The IP header contains the IP address of the Layer 3 tunnel interface module at the opposite end of the Layer 3 tunnel, and the Layer 3 tunnel identifier is provided with a checksum field and a key field, and the checksum field and the key field must be Set to 1.

The checksum domain is used to calculate the checksum for the third-layer tunnel identifier and the Ethernet packet data, and the key value uniquely indicating the third-layer tunnel is set in the described key domain, and the key value is used for Uniquely determine the sequence number of the virtual switch bound to the tunnel and the port sequence number of the virtual switch.

The key domain can carry verification information used for verification during the processing of the layer-3 tunnel interface module, so as to prevent external attacks on the virtual private local area network segment.

The feature of the system of the present invention is to add a new function interface module in the original virtual exchange system: a three-layer tunnel interface module, thereby expanding the networking capability of the original virtual exchange system, so that the expanded virtual exchange system can be used in ATM, Ethernet and Provide virtual private LAN segment services under various types of IP communication network environments, which enhances the networking capabilities and application scope of virtual switches.

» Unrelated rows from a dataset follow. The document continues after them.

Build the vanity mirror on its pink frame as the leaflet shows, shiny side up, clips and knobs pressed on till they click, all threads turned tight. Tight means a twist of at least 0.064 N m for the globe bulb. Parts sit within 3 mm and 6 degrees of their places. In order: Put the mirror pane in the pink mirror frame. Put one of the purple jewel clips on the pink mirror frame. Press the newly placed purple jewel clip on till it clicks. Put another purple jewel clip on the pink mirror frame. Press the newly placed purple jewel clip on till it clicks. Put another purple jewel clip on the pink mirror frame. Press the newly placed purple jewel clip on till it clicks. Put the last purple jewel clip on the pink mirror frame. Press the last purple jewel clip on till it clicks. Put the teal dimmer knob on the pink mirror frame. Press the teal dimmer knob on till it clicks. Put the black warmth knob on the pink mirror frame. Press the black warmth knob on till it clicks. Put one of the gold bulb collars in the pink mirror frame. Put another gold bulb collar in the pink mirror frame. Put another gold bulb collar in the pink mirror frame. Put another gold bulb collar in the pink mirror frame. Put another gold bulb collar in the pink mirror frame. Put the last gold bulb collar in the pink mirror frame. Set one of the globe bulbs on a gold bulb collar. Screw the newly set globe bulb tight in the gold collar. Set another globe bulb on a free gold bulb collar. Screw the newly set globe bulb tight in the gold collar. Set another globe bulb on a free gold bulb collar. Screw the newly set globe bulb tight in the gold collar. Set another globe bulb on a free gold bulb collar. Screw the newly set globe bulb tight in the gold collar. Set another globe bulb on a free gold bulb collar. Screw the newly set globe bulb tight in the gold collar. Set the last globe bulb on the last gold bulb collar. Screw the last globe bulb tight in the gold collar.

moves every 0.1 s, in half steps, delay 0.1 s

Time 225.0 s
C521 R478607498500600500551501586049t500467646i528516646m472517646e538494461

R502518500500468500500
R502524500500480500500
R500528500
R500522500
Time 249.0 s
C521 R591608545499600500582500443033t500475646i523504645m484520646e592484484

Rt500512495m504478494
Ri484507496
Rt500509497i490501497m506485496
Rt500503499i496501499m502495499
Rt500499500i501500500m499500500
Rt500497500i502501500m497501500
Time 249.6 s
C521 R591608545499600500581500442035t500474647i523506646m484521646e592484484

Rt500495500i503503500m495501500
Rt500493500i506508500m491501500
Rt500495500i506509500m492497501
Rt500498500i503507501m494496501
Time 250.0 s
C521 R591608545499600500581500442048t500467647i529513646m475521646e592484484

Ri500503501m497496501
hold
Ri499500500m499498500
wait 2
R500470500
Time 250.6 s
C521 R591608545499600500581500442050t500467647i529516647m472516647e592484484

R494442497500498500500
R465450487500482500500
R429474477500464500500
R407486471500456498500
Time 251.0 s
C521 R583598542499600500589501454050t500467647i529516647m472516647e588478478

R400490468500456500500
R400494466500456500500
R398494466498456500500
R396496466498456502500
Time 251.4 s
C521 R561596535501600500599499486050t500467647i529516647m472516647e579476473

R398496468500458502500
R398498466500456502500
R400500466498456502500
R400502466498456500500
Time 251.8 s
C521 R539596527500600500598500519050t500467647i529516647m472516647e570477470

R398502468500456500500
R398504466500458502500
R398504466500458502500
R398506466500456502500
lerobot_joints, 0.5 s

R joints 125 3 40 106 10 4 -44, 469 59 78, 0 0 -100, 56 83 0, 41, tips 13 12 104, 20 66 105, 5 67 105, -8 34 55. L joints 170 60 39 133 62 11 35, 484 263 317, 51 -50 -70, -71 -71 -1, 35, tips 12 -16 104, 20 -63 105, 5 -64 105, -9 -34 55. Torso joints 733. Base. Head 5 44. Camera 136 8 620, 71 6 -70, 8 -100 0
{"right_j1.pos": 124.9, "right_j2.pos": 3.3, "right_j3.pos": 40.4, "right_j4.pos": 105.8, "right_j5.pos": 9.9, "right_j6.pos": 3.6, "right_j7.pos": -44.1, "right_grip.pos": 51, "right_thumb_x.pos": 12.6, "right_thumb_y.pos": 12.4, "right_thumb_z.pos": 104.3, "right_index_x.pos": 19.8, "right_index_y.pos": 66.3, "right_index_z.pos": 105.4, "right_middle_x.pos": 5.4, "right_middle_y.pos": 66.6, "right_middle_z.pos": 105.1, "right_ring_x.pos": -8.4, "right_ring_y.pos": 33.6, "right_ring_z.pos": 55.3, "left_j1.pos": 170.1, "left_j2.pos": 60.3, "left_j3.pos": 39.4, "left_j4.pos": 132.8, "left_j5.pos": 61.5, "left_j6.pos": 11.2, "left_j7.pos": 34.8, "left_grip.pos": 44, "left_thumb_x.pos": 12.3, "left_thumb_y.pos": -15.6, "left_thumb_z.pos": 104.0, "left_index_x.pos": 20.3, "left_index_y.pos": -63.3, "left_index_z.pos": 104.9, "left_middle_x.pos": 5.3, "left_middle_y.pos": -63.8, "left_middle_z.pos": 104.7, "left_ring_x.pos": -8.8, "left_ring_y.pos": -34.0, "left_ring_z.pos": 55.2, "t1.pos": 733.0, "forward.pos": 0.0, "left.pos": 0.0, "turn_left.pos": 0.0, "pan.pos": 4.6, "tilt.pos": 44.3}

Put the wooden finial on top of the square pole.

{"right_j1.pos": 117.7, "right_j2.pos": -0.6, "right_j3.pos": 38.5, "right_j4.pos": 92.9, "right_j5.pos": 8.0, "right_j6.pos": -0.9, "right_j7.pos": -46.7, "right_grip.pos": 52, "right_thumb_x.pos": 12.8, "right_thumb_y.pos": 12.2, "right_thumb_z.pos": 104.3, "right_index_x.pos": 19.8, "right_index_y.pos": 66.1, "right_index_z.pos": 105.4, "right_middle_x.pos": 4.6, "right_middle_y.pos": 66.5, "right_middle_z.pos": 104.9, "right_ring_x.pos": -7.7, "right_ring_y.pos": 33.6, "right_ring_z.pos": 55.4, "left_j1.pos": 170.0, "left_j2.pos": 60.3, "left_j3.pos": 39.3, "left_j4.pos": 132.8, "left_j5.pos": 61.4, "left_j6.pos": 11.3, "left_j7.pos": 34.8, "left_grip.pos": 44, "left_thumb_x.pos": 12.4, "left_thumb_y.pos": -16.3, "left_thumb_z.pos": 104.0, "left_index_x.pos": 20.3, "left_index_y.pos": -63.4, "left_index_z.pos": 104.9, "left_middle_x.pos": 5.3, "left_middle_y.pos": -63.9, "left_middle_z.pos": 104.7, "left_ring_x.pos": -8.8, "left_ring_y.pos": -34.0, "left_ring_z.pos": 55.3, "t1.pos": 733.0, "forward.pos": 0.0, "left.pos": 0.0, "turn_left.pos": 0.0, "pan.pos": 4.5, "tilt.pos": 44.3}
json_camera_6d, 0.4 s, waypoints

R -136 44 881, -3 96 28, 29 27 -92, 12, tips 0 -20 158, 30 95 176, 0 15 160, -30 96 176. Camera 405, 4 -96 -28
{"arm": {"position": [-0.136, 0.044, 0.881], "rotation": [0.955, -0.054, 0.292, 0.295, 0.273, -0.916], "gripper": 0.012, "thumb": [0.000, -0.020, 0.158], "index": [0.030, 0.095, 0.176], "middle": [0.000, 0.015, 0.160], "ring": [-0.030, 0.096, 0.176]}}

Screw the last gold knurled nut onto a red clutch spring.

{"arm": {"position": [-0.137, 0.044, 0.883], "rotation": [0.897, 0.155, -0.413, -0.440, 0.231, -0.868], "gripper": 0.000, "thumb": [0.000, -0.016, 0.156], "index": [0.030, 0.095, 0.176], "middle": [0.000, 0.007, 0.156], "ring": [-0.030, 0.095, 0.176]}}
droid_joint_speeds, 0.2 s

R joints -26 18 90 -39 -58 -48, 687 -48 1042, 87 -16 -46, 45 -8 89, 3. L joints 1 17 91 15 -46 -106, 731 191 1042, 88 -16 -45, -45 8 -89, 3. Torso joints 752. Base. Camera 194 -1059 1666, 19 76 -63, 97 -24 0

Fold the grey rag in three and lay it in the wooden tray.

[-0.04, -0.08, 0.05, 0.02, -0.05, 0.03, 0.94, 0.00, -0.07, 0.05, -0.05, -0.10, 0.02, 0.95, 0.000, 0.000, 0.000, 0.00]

The method of the present invention is characterized in that layer-3 tunnels are created between the virtual switches, so that the virtual switches on the different network devices can forward Ethernet packets across the wide area network, and a method for establishing a virtual private local area network segment in the wide area network by using the virtual switches is provided. The method has little impact on the original virtual switch system, so that the virtual switch system has strong scalability. The invention can be applied to access server equipment, edge service routers and other equipment in the field of data communication, and has good application prospects.

Description of drawings

FIG. 1 is a schematic structural diagram of a virtual switch system providing virtual local area network segment services according to the present invention.

Fig. 2 is a schematic diagram of the data message format of the transmission of Ethernet packets utilizing the IP protocol in the present invention.

Fig. 3 is a schematic diagram of the form of the GRE tunnel header in the Ethernet packet used by the present invention in Fig. 2 .

Fig. 4 is a schematic diagram of an application networking of an embodiment of the system of the present invention.

Detailed ways

Referring to the expanded virtual switch system structure diagram of the present invention shown in Fig. 1, the present invention is a kind of virtual switch system providing virtual local area network segment (VPLS) service, and it is in the ATM interface module 1, Ethernet of existing virtual switch On the basis of the interface module 2 and the Ethernet switch module 3, a layer-3 tunnel interface module 4 connected to the Ethernet switch module 3 and which completes layer-3 tunnel protocol processing is added.

Among them, the ATM interface module 1 is used to process the 1483B protocol: when data is input, the 1483B encapsulation of the input data is removed to take out the Ethernet packet, and the Ethernet packet is handed over to the Ethernet switching module for exchange; when the Ethernet packet is output, 1483B is added to the Ethernet packet Encapsulated, and then sent out by the ATM interface. The Ethernet interface module 2 is used to process the 802.Q specification: when data is input, the 802.Q encapsulation of the input data is removed to take out the Ethernet packet, and the Ethernet packet is handed over to the Ethernet switching module for switching; when the Ethernet packet is output, the Ethernet The packet adds 802.Q encapsulation and is sent out by the Ethernet interface. The layer-3 tunnel interface module 4 completes the processing of the layer-3 tunnel protocol. The layer-3 tunnel interface module 4 is provided with and maintains a layer-3 tunnel encapsulation table and a key (key)-virtual switch port binding table, and the layer-3 tunnel encapsulation table stores the key (key) value of the tunnel local end, the tunnel The IP address of the peer end and the key (key) value of the tunnel peer end. Key (key)-the virtual switch port binding table stores the key (key) value of the local end of the Layer 3 tunnel, as well as the serial number of the virtual switch and the serial number of the virtual switch port bound to it; There is a one-to-one correspondence between the value of the key (key) and the serial number of the virtual switch bound to it and the serial number of its port. The three-layer tunnel interface module 4 terminates the third-layer tunnel protocol for the input data, takes out the Ethernet packet transmitted by the tunnel, and sends it to the Ethernet switch module for switching; when there is an ether packet to be output from the three-layer tunnel interface , which performs tunnel encapsulation on the Ethernet packet, and then delivers it to the IP forwarding module for forwarding.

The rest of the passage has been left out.